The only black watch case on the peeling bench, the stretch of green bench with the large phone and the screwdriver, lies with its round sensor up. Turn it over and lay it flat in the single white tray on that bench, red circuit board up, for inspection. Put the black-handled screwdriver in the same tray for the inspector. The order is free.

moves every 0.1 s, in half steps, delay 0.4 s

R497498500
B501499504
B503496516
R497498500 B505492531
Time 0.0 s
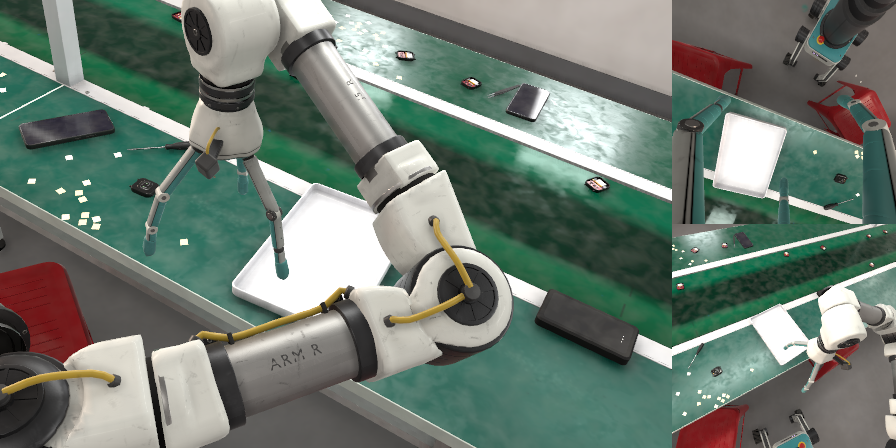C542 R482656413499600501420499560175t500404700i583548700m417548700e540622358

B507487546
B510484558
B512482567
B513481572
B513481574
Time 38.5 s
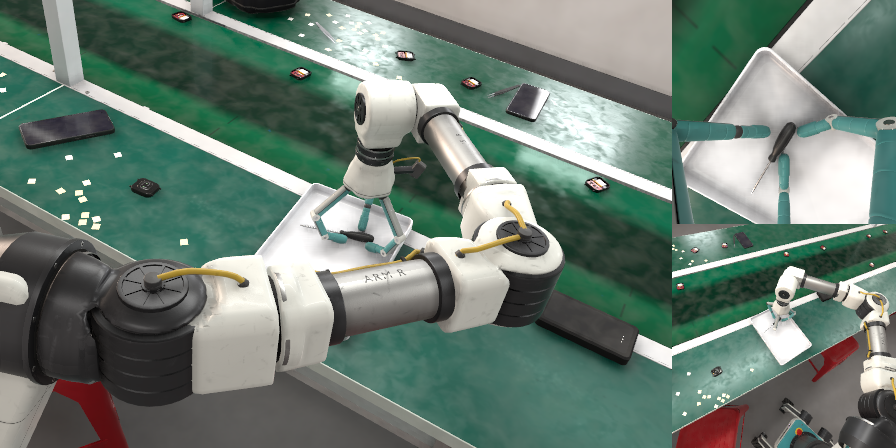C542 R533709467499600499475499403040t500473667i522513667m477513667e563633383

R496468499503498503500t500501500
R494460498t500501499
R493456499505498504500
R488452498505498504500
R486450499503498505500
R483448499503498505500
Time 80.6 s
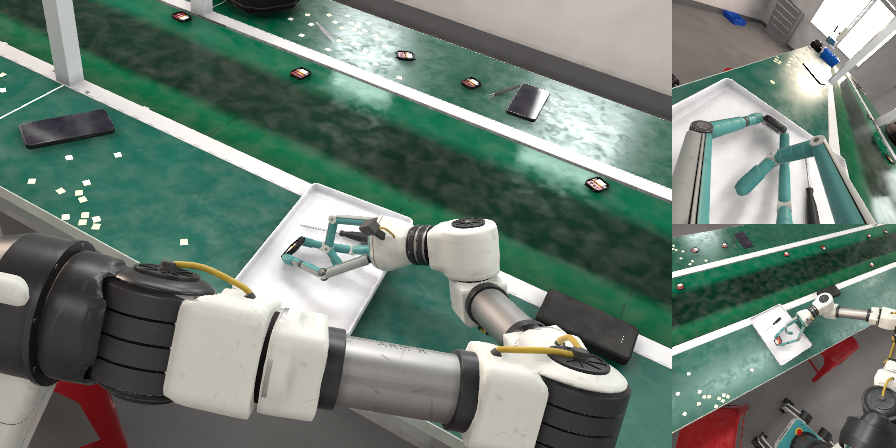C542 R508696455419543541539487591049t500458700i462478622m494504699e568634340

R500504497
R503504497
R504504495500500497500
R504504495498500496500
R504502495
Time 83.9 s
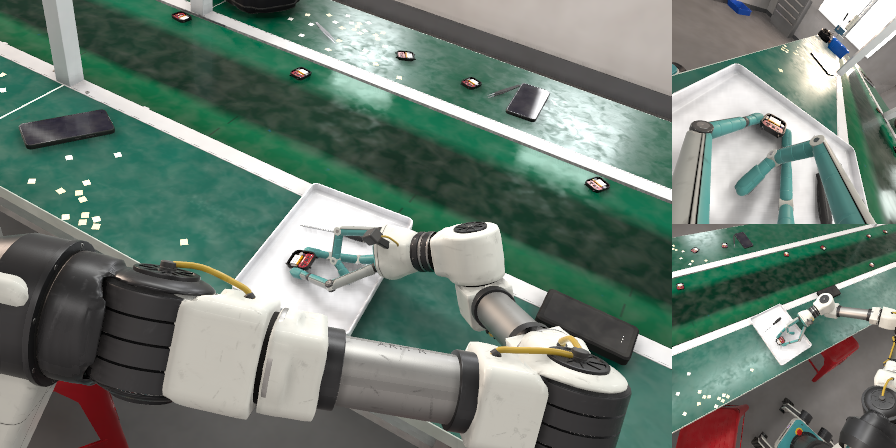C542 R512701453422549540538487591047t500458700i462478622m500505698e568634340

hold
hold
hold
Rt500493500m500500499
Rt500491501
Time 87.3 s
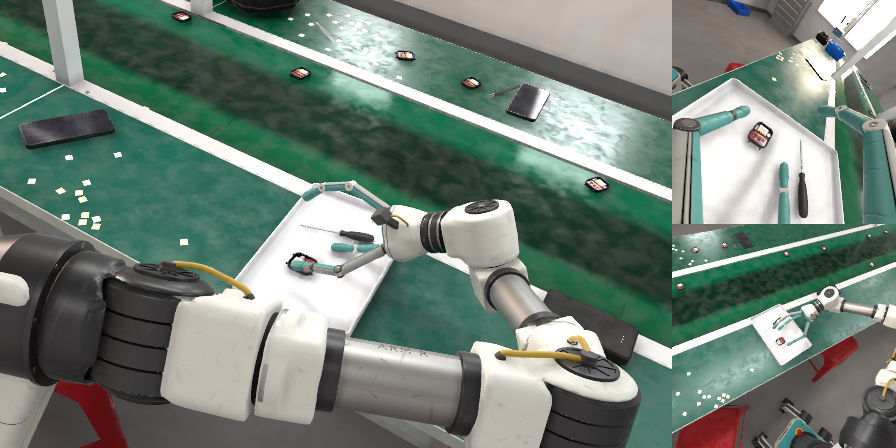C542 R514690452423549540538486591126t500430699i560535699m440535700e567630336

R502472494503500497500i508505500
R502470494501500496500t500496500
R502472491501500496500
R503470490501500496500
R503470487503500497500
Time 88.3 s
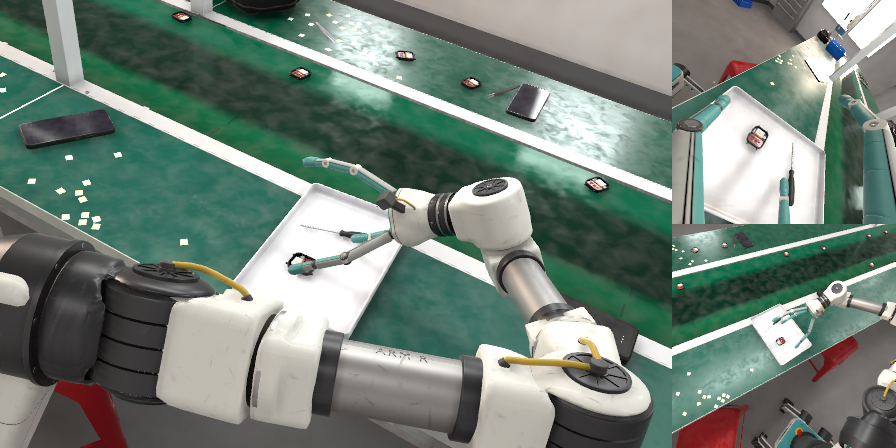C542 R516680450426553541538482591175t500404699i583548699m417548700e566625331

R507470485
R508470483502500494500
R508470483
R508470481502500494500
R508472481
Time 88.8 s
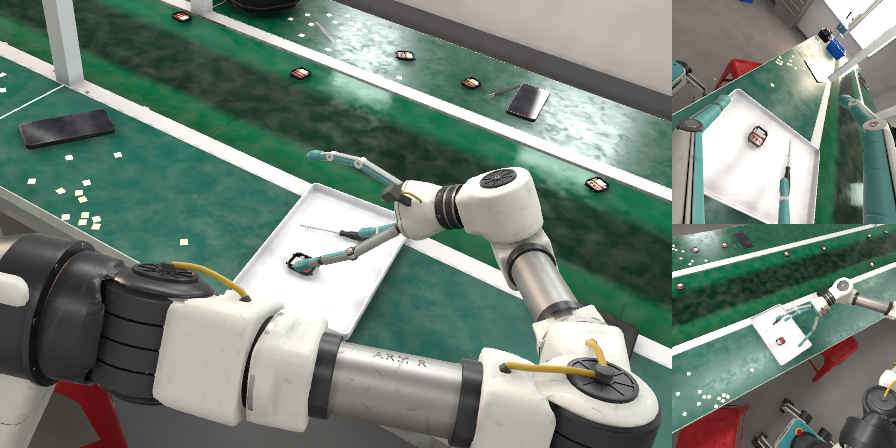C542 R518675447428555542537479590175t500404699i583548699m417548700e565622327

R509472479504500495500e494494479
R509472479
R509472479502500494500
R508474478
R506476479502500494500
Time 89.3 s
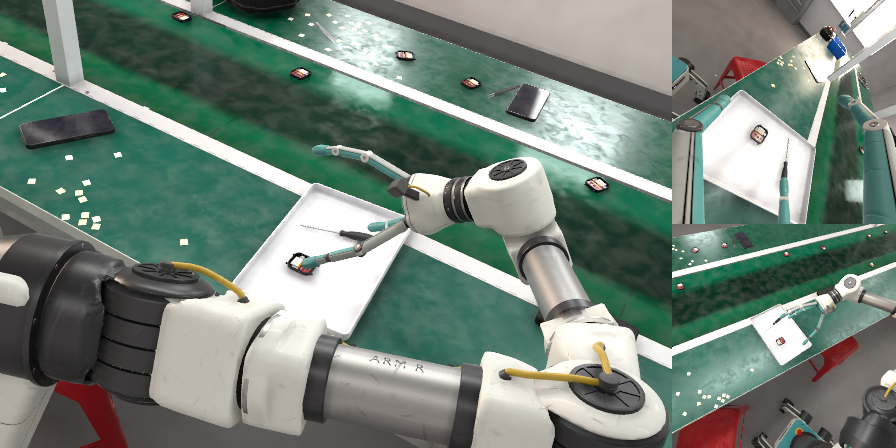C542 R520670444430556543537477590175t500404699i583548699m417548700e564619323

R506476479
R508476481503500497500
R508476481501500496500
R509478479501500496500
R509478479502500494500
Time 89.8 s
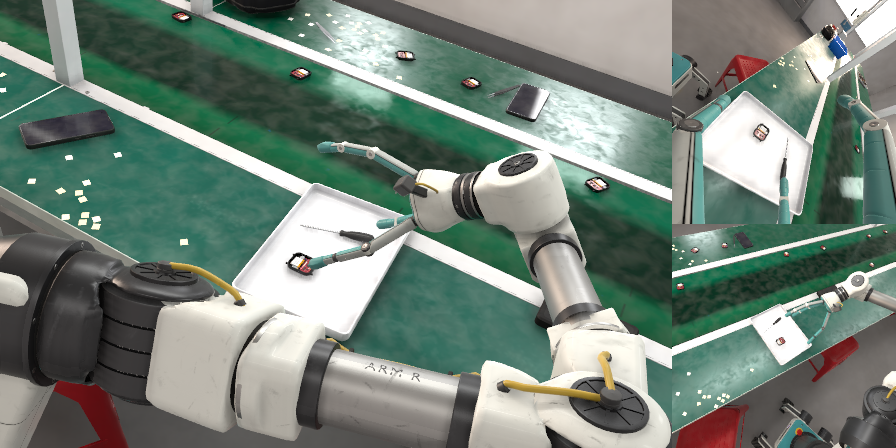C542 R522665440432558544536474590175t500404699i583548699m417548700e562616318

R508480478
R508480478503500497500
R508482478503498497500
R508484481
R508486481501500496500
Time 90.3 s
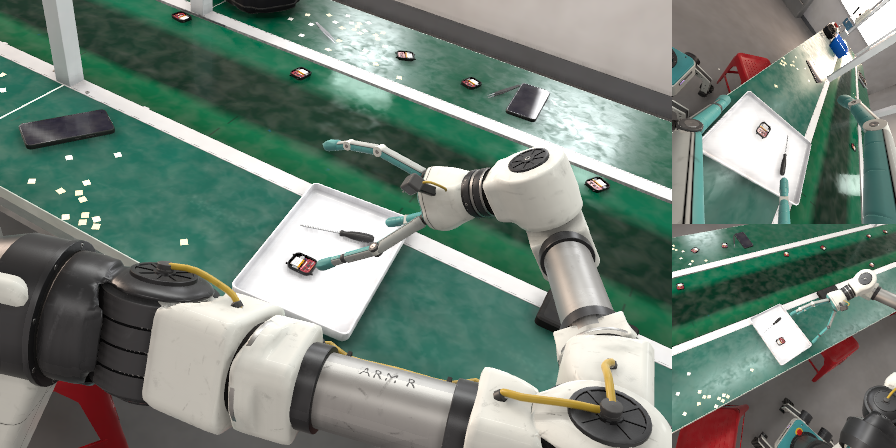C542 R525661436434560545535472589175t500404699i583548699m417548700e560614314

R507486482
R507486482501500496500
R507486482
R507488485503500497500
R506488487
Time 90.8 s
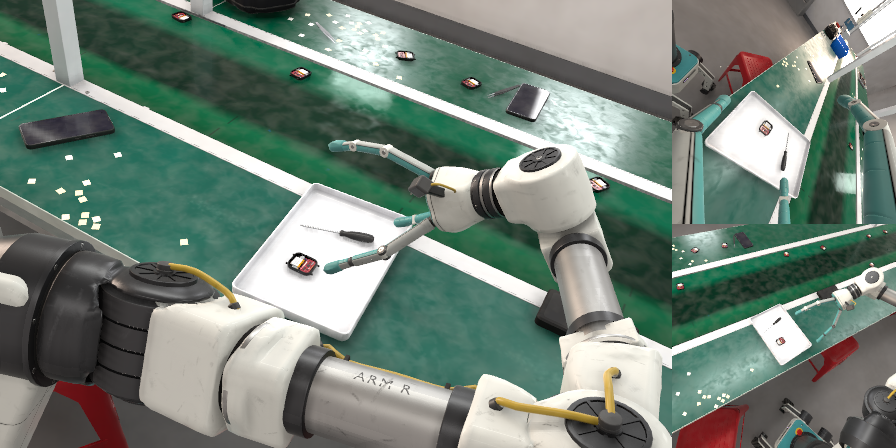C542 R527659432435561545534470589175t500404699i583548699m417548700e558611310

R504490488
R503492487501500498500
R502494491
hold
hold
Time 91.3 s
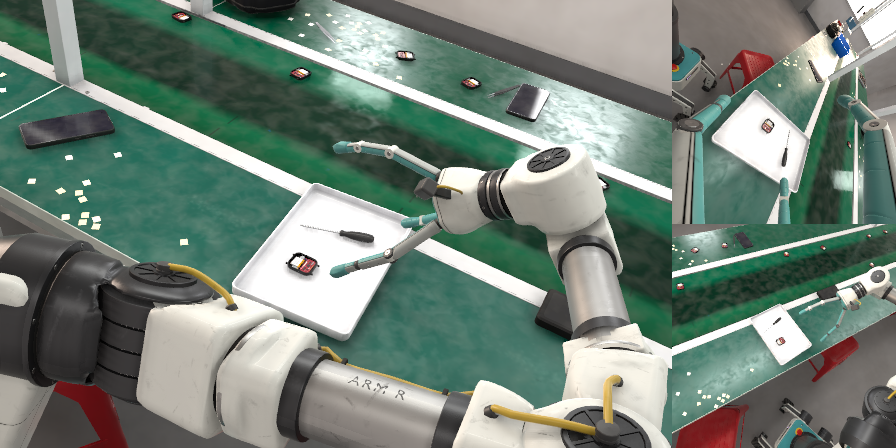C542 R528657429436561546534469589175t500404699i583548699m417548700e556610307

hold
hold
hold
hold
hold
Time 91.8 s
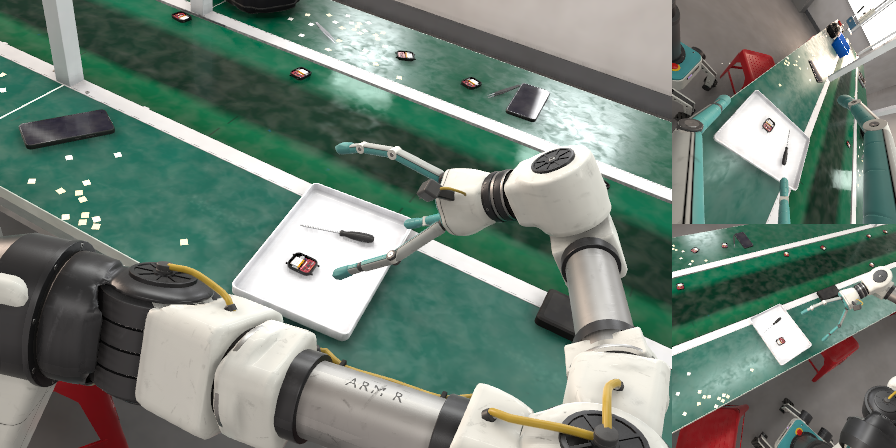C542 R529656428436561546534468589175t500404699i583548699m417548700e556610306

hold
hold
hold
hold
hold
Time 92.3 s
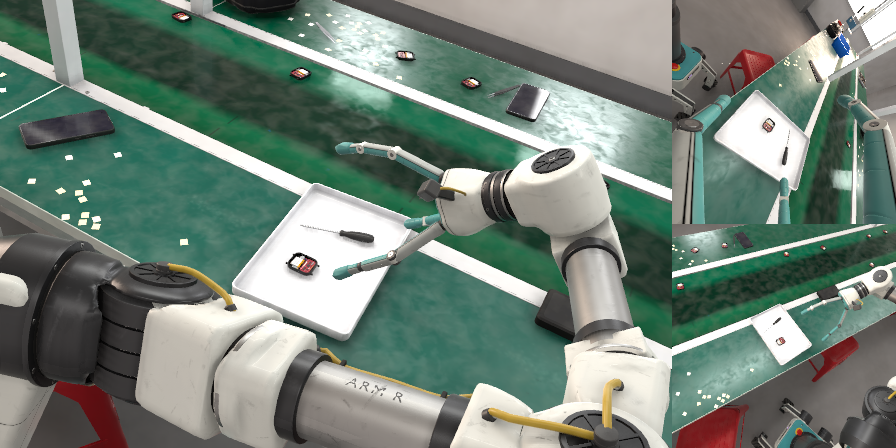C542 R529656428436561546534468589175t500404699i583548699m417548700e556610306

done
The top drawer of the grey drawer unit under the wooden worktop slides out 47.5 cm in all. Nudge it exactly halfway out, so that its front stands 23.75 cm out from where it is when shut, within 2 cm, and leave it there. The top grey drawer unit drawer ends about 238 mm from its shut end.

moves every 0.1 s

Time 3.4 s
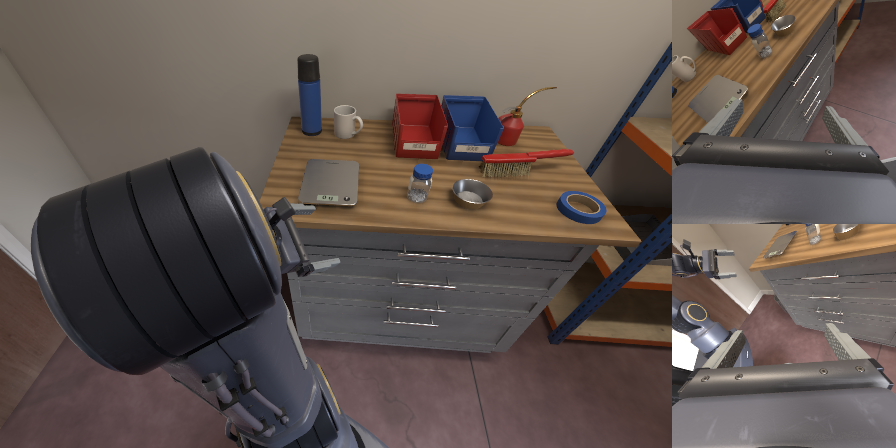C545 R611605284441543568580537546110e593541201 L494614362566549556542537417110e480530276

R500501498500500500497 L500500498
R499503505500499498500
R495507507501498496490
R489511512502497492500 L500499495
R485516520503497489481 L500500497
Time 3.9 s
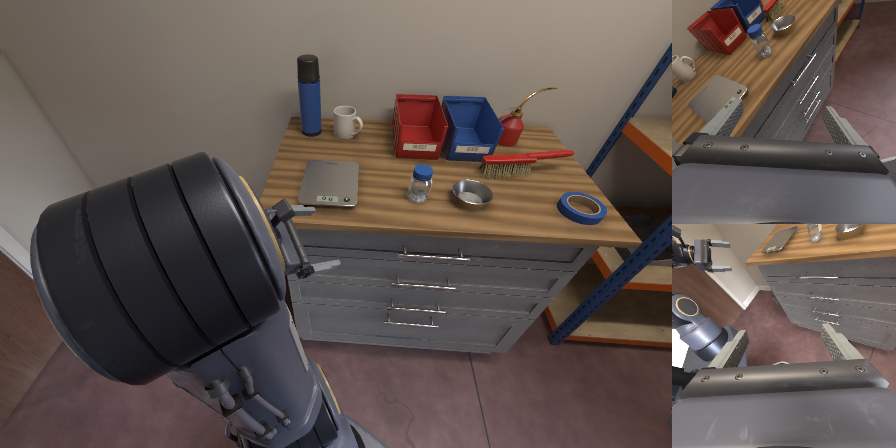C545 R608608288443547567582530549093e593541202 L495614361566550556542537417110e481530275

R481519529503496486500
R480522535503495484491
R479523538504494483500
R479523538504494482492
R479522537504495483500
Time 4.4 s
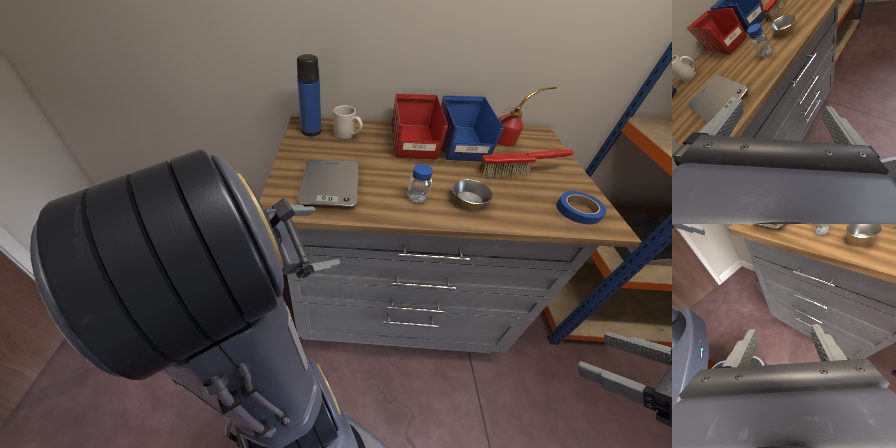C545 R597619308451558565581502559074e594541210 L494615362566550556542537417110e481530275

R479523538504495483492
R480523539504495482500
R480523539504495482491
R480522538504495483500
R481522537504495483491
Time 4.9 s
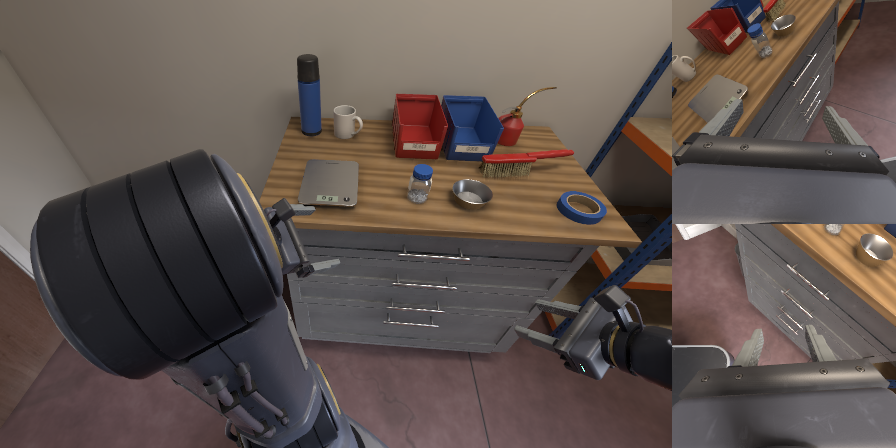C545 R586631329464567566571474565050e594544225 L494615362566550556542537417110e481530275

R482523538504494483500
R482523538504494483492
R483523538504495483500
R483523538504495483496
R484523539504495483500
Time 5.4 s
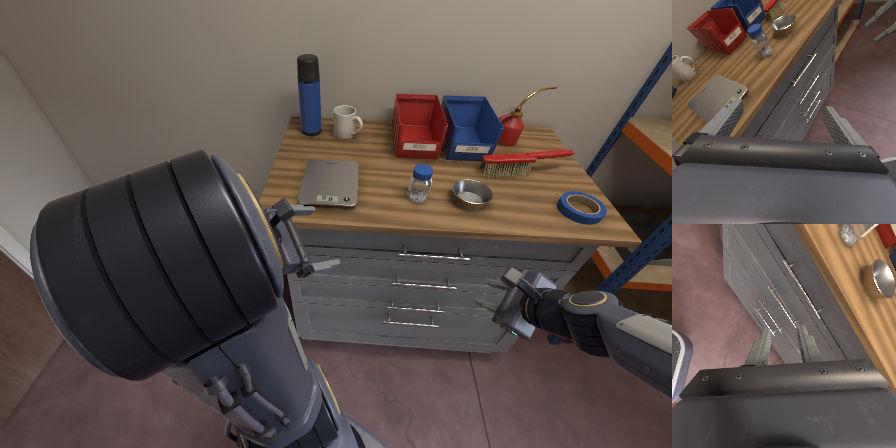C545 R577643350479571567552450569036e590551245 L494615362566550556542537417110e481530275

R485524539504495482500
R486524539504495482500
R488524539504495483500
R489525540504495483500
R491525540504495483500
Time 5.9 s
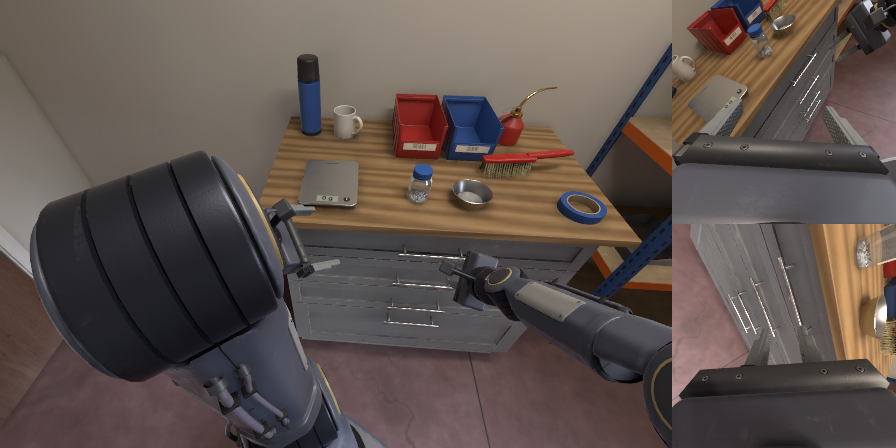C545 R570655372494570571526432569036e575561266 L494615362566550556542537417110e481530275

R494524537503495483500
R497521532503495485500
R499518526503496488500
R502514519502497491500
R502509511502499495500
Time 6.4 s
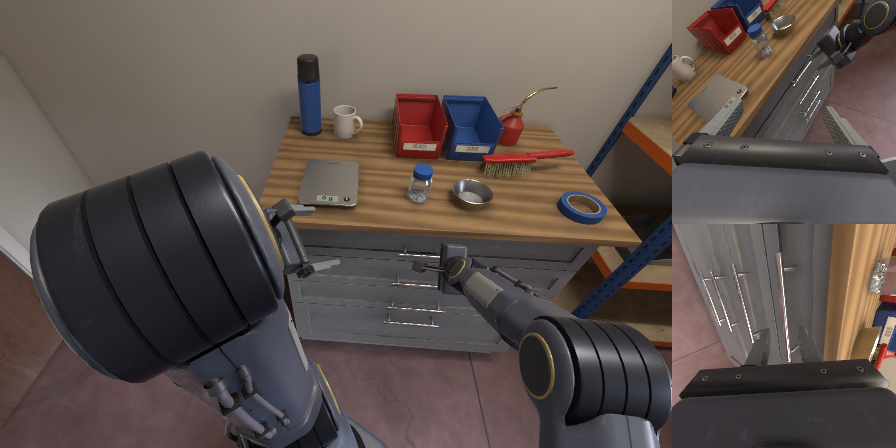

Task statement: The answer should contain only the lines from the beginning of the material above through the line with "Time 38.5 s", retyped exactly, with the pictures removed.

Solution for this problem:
The only black watch case on the peeling bench, the stretch of green bench with the large phone and the screwdriver, lies with its round sensor up. Turn it over and lay it flat in the single white tray on that bench, red circuit board up, for inspection. Put the black-handled screwdriver in the same tray for the inspector. The order is free.

moves every 0.1 s, in half steps, delay 0.4 s

R497498500
B501499504
B503496516
R497498500 B505492531
Time 0.0 s
C542 R482656413499600501420499560175t500404700i583548700m417548700e540622358

B507487546
B510484558
B512482567
B513481572
B513481574
Time 38.5 s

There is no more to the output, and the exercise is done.